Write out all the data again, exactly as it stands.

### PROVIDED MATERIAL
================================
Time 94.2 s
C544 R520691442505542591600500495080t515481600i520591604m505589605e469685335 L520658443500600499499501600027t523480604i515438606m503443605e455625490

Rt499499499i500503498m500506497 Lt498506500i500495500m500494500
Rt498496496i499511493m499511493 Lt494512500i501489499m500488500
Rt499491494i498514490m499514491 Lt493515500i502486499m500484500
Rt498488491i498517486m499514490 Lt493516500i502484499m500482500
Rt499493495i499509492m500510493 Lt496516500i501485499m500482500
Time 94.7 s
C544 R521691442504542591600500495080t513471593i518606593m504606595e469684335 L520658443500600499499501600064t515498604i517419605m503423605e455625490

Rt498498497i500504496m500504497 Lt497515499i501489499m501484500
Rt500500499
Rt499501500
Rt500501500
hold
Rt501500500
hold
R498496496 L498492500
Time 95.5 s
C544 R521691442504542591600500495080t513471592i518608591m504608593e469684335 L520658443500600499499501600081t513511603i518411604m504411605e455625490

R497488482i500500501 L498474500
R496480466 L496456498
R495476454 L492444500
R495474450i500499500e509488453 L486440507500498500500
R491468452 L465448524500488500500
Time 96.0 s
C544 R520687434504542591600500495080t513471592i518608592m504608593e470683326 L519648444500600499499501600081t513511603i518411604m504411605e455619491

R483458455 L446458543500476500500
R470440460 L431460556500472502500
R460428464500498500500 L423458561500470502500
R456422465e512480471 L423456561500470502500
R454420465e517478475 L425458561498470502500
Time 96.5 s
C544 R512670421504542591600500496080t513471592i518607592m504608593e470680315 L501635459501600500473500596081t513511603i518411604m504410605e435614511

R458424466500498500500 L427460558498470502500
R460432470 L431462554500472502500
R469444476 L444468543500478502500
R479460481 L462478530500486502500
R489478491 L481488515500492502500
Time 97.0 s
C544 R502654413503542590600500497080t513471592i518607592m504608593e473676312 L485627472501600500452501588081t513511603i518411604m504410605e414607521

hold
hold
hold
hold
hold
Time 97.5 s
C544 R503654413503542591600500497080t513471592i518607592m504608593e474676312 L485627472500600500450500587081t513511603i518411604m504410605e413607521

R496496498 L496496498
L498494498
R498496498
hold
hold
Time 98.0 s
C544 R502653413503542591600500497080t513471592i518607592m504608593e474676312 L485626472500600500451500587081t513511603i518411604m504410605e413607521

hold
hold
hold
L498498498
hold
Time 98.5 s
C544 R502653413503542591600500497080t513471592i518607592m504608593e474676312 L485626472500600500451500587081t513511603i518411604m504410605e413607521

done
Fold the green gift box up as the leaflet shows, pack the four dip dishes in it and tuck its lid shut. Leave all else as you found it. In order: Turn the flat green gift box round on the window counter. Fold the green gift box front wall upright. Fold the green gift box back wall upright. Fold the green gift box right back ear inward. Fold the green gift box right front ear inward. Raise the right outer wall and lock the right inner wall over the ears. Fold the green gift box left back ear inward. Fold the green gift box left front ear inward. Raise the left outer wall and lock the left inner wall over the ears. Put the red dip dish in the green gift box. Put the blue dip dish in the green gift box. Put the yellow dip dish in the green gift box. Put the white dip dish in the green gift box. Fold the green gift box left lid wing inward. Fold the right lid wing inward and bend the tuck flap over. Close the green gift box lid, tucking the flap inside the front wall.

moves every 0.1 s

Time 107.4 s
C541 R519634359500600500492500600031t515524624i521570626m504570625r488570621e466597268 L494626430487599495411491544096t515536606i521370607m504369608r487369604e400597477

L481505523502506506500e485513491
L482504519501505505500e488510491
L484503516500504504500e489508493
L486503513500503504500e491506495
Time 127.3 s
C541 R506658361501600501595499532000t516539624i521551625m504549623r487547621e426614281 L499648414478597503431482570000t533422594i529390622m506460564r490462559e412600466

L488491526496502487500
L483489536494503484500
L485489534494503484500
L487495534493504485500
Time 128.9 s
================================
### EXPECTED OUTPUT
Time 94.2 s
C544 R520691442505542591600500495080t515481600i520591604m505589605e469685335 L520658443500600499499501600027t523480604i515438606m503443605e455625490

Rt499499499i500503498m500506497 Lt498506500i500495500m500494500
Rt498496496i499511493m499511493 Lt494512500i501489499m500488500
Rt499491494i498514490m499514491 Lt493515500i502486499m500484500
Rt498488491i498517486m499514490 Lt493516500i502484499m500482500
Rt499493495i499509492m500510493 Lt496516500i501485499m500482500
Time 94.7 s
C544 R521691442504542591600500495080t513471593i518606593m504606595e469684335 L520658443500600499499501600064t515498604i517419605m503423605e455625490

Rt498498497i500504496m500504497 Lt497515499i501489499m501484500
Rt500500499
Rt499501500
Rt500501500
hold
Rt501500500
hold
R498496496 L498492500
Time 95.5 s
C544 R521691442504542591600500495080t513471592i518608591m504608593e469684335 L520658443500600499499501600081t513511603i518411604m504411605e455625490

R497488482i500500501 L498474500
R496480466 L496456498
R495476454 L492444500
R495474450i500499500e509488453 L486440507500498500500
R491468452 L465448524500488500500
Time 96.0 s
C544 R520687434504542591600500495080t513471592i518608592m504608593e470683326 L519648444500600499499501600081t513511603i518411604m504411605e455619491

R483458455 L446458543500476500500
R470440460 L431460556500472502500
R460428464500498500500 L423458561500470502500
R456422465e512480471 L423456561500470502500
R454420465e517478475 L425458561498470502500
Time 96.5 s
C544 R512670421504542591600500496080t513471592i518607592m504608593e470680315 L501635459501600500473500596081t513511603i518411604m504410605e435614511

R458424466500498500500 L427460558498470502500
R460432470 L431462554500472502500
R469444476 L444468543500478502500
R479460481 L462478530500486502500
R489478491 L481488515500492502500
Time 97.0 s
C544 R502654413503542590600500497080t513471592i518607592m504608593e473676312 L485627472501600500452501588081t513511603i518411604m504410605e414607521

hold
hold
hold
hold
hold
Time 97.5 s
C544 R503654413503542591600500497080t513471592i518607592m504608593e474676312 L485627472500600500450500587081t513511603i518411604m504410605e413607521

R496496498 L496496498
L498494498
R498496498
hold
hold
Time 98.0 s
C544 R502653413503542591600500497080t513471592i518607592m504608593e474676312 L485626472500600500451500587081t513511603i518411604m504410605e413607521

hold
hold
hold
L498498498
hold
Time 98.5 s
C544 R502653413503542591600500497080t513471592i518607592m504608593e474676312 L485626472500600500451500587081t513511603i518411604m504410605e413607521

done
Fold the green gift box up as the leaflet shows, pack the four dip dishes in it and tuck its lid shut. Leave all else as you found it. In order: Turn the flat green gift box round on the window counter. Fold the green gift box front wall upright. Fold the green gift box back wall upright. Fold the green gift box right back ear inward. Fold the green gift box right front ear inward. Raise the right outer wall and lock the right inner wall over the ears. Fold the green gift box left back ear inward. Fold the green gift box left front ear inward. Raise the left outer wall and lock the left inner wall over the ears. Put the red dip dish in the green gift box. Put the blue dip dish in the green gift box. Put the yellow dip dish in the green gift box. Put the white dip dish in the green gift box. Fold the green gift box left lid wing inward. Fold the right lid wing inward and bend the tuck flap over. Close the green gift box lid, tucking the flap inside the front wall.

moves every 0.1 s

Time 107.4 s
C541 R519634359500600500492500600031t515524624i521570626m504570625r488570621e466597268 L494626430487599495411491544096t515536606i521370607m504369608r487369604e400597477

L481505523502506506500e485513491
L482504519501505505500e488510491
L484503516500504504500e489508493
L486503513500503504500e491506495
Time 127.3 s
C541 R506658361501600501595499532000t516539624i521551625m504549623r487547621e426614281 L499648414478597503431482570000t533422594i529390622m506460564r490462559e412600466

L488491526496502487500
L483489536494503484500
L485489534494503484500
L487495534493504485500
Time 128.9 s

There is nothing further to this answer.